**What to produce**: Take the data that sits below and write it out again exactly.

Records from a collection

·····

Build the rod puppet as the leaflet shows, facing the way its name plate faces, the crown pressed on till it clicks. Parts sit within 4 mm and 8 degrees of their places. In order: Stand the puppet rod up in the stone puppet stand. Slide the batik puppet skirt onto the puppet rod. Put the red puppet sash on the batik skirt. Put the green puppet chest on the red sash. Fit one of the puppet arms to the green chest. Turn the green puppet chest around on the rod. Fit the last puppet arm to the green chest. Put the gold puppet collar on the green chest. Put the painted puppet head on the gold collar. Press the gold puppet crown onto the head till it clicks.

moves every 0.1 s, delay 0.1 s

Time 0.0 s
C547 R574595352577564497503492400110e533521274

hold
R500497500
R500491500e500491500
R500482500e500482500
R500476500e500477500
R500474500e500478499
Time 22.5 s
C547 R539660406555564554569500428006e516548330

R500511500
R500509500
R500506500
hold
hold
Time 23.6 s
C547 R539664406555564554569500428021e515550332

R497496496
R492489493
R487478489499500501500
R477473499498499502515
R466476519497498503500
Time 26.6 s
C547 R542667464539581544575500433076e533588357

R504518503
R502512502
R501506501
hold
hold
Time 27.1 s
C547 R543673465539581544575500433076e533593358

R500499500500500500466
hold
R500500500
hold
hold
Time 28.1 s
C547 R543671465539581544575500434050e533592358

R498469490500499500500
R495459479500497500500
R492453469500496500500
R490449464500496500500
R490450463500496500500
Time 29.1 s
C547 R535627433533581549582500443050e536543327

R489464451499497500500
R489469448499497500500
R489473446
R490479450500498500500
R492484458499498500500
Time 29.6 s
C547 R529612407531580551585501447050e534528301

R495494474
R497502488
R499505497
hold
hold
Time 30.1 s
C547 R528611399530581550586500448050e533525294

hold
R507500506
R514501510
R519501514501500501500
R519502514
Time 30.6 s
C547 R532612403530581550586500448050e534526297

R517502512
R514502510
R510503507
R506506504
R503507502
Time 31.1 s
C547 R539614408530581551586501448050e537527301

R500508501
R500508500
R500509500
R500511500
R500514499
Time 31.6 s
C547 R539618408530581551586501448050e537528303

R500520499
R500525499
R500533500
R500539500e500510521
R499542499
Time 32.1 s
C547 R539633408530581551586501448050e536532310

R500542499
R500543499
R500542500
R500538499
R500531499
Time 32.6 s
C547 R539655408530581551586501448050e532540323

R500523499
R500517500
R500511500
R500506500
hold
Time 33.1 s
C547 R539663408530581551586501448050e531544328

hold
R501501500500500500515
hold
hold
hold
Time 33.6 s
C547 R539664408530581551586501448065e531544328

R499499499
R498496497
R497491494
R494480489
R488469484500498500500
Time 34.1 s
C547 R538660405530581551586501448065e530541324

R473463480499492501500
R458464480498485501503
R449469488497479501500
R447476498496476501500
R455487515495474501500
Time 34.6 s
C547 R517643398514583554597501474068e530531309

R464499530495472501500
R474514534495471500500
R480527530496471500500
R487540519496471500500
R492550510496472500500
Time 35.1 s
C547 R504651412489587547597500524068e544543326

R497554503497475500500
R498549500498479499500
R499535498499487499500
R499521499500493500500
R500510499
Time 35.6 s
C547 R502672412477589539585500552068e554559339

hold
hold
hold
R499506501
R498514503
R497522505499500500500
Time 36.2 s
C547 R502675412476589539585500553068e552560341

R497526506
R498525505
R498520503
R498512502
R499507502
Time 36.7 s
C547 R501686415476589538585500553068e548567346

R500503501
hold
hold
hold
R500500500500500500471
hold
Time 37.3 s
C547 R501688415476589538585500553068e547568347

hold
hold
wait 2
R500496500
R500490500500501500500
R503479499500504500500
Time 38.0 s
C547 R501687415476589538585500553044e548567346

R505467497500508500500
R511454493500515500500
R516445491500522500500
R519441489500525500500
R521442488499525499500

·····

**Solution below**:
Build the rod puppet as the leaflet shows, facing the way its name plate faces, the crown pressed on till it clicks. Parts sit within 4 mm and 8 degrees of their places. In order: Stand the puppet rod up in the stone puppet stand. Slide the batik puppet skirt onto the puppet rod. Put the red puppet sash on the batik skirt. Put the green puppet chest on the red sash. Fit one of the puppet arms to the green chest. Turn the green puppet chest around on the rod. Fit the last puppet arm to the green chest. Put the gold puppet collar on the green chest. Put the painted puppet head on the gold collar. Press the gold puppet crown onto the head till it clicks.

moves every 0.1 s, delay 0.1 s

Time 0.0 s
C547 R574595352577564497503492400110e533521274

hold
R500497500
R500491500e500491500
R500482500e500482500
R500476500e500477500
R500474500e500478499
Time 22.5 s
C547 R539660406555564554569500428006e516548330

R500511500
R500509500
R500506500
hold
hold
Time 23.6 s
C547 R539664406555564554569500428021e515550332

R497496496
R492489493
R487478489499500501500
R477473499498499502515
R466476519497498503500
Time 26.6 s
C547 R542667464539581544575500433076e533588357

R504518503
R502512502
R501506501
hold
hold
Time 27.1 s
C547 R543673465539581544575500433076e533593358

R500499500500500500466
hold
R500500500
hold
hold
Time 28.1 s
C547 R543671465539581544575500434050e533592358

R498469490500499500500
R495459479500497500500
R492453469500496500500
R490449464500496500500
R490450463500496500500
Time 29.1 s
C547 R535627433533581549582500443050e536543327

R489464451499497500500
R489469448499497500500
R489473446
R490479450500498500500
R492484458499498500500
Time 29.6 s
C547 R529612407531580551585501447050e534528301

R495494474
R497502488
R499505497
hold
hold
Time 30.1 s
C547 R528611399530581550586500448050e533525294

hold
R507500506
R514501510
R519501514501500501500
R519502514
Time 30.6 s
C547 R532612403530581550586500448050e534526297

R517502512
R514502510
R510503507
R506506504
R503507502
Time 31.1 s
C547 R539614408530581551586501448050e537527301

R500508501
R500508500
R500509500
R500511500
R500514499
Time 31.6 s
C547 R539618408530581551586501448050e537528303

R500520499
R500525499
R500533500
R500539500e500510521
R499542499
Time 32.1 s
C547 R539633408530581551586501448050e536532310

R500542499
R500543499
R500542500
R500538499
R500531499
Time 32.6 s
C547 R539655408530581551586501448050e532540323

R500523499
R500517500
R500511500
R500506500
hold
Time 33.1 s
C547 R539663408530581551586501448050e531544328

hold
R501501500500500500515
hold
hold
hold
Time 33.6 s
C547 R539664408530581551586501448065e531544328

R499499499
R498496497
R497491494
R494480489
R488469484500498500500
Time 34.1 s
C547 R538660405530581551586501448065e530541324

R473463480499492501500
R458464480498485501503
R449469488497479501500
R447476498496476501500
R455487515495474501500
Time 34.6 s
C547 R517643398514583554597501474068e530531309

R464499530495472501500
R474514534495471500500
R480527530496471500500
R487540519496471500500
R492550510496472500500
Time 35.1 s
C547 R504651412489587547597500524068e544543326

R497554503497475500500
R498549500498479499500
R499535498499487499500
R499521499500493500500
R500510499
Time 35.6 s
C547 R502672412477589539585500552068e554559339

hold
hold
hold
R499506501
R498514503
R497522505499500500500
Time 36.2 s
C547 R502675412476589539585500553068e552560341

R497526506
R498525505
R498520503
R498512502
R499507502
Time 36.7 s
C547 R501686415476589538585500553068e548567346

R500503501
hold
hold
hold
R500500500500500500471
hold
Time 37.3 s
C547 R501688415476589538585500553068e547568347

hold
hold
wait 2
R500496500
R500490500500501500500
R503479499500504500500
Time 38.0 s
C547 R501687415476589538585500553044e548567346

R505467497500508500500
R511454493500515500500
R516445491500522500500
R519441489500525500500
R521442488499525499500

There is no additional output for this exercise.